Although I have never studied math very seriously, I have heard of Brocard's Problem, which asks for integer solutions for the following Diophantine Equation:$$n!+1=m^2$$

The only solutions are conjectured to be $(4,5),(5,11),(7,71)$, and there are no solutions for $n < 10^{9}$.

However, it is clear there are an infinite amount of $n$ where it is simple to verify $n!+1$ is not a square.

For example, take $n=81$. Assume that $81!+1$ is a square.

This implies that $81!-1=a^2-2$ for some integer $a$.

Note that by Wilson's Theorem, $82!\equiv -1 \pmod {83}$, implying $81! \equiv 1 \pmod {83}$.

Thus, $a^2-2 \equiv 0 \pmod {83}$. A contradiction, since $2$ is not a quadratic residue of $83$.

In a similar way, we can claim that for all $n>5$ where $n+2$ is a prime number $p$ such that $ p \equiv 3,5 \pmod 8$, then $n!+1$ is not a square.
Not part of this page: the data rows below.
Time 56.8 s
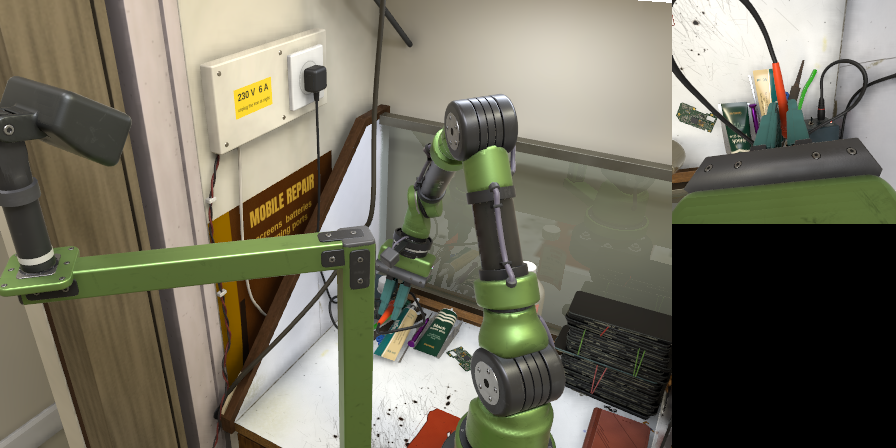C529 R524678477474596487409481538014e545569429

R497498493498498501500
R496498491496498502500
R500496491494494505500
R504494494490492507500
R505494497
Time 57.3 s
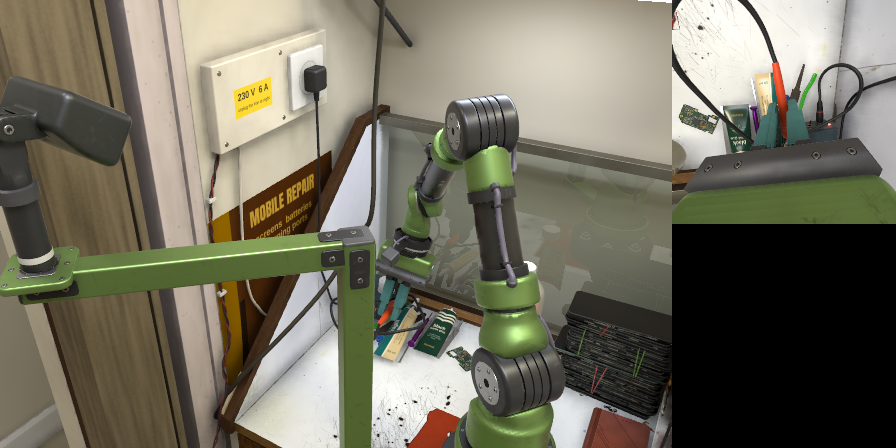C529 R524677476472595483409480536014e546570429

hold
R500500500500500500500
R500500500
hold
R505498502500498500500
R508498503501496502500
My question is, are there any other integers $n$ where it is simple to verify $n!+1$ is not a square? Any help would be appreciated.


Your nice argument can be generalized.

For example, take $n=80$. You deduced from Wilson's Theorem that $81!\equiv 1\pmod {83}$. Now $$80!\equiv \frac{1}{81}\equiv -\frac{1}{2}\pmod{83}.$$ Here $\frac{1}{2}$ means the inverse of $2$ modulo $83$. It follows that $80!+1\equiv -\frac{1}{2}+1=\frac{1}{2}\pmod{ 83}$. Because $2$ is not a quadratic residue modulo $83$, neither is its inverse, so $80!+1$ cannot be a square. Of course, this works for any $n$ for which $n+3$ is prime congruent to $3$ or $5$ modulo $8$.
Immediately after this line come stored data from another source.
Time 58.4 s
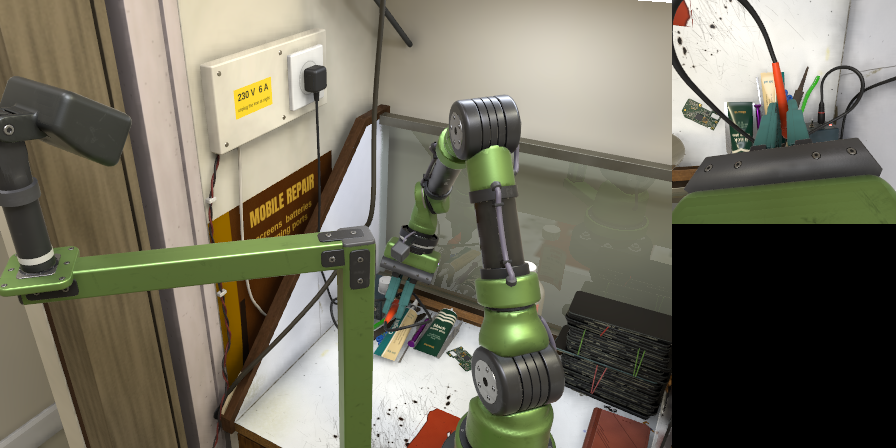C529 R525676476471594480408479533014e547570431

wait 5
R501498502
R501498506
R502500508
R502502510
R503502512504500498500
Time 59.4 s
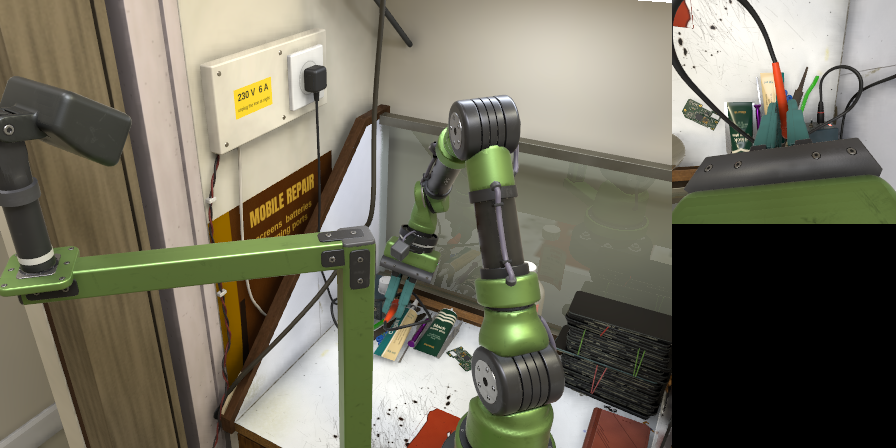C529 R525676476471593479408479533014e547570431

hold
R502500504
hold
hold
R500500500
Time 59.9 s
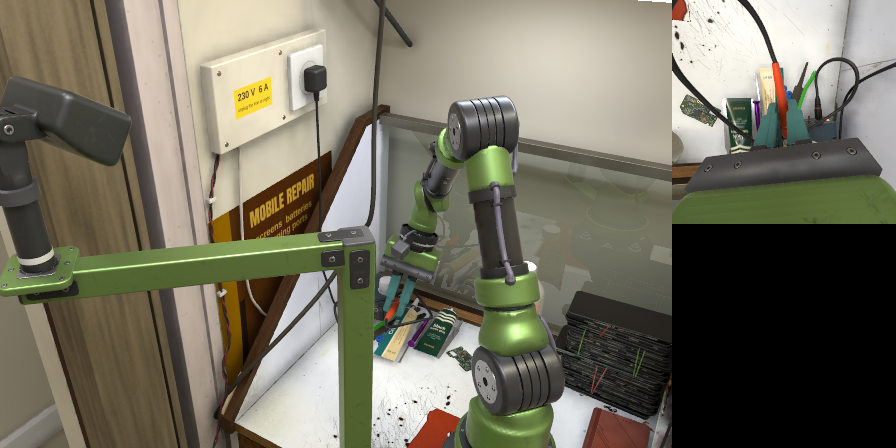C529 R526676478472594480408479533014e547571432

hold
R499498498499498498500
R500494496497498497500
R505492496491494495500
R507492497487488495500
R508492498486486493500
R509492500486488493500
More generally, for any prime $p$ and positive integer $k\leq p-1$, $$ (p-k)!+1\equiv \frac{(-1)^k}{(k-1)!}+1=\frac{(k-1)! \big[(k-1)!+(-1)^k\big]}{((k-1)!)^2}\mod p. $$ So $(p-k)!+1$ is a quadratic residue modulo $p$ if and only if $(k-1)! \big[(k-1)!+(-1)^k\big]$ is a quadratic residue. Via quadratic reciprocity this can be translated to a condition on $p$.

For each $k\geq 1$, there is a condition similar to yours. I'll list the first three (they start looking complicated very fast). The quantity $n!+1$ cannot be a square if any of the following conditions hold:

  • $n+2$ is a prime congruent to $3$ or $5$ mod $8$
  • $n+3$ is a prime congruent to $3$ or $5$ mod $8$
  • $n+4$ is a prime congruent to $5$, $9$, $21$, $23$, $31$, $37$, $43$, $45$, $49$, $51$, $55$, $57$, $59$, $65$, $67$, $69$, $71$, $73$, $77$, $81$, $83$, $85$, $87$, $91$, $95$, $97$, $99$, $101$, $103$, $109$, $111$, $113$, $117$, $119$, $123$, $125$, $131$, $137$, $145$, $147$, $159$, or $163$ mod $168$.

The primes in the third case are exactly those for which $42$ is a quadratic non-residue.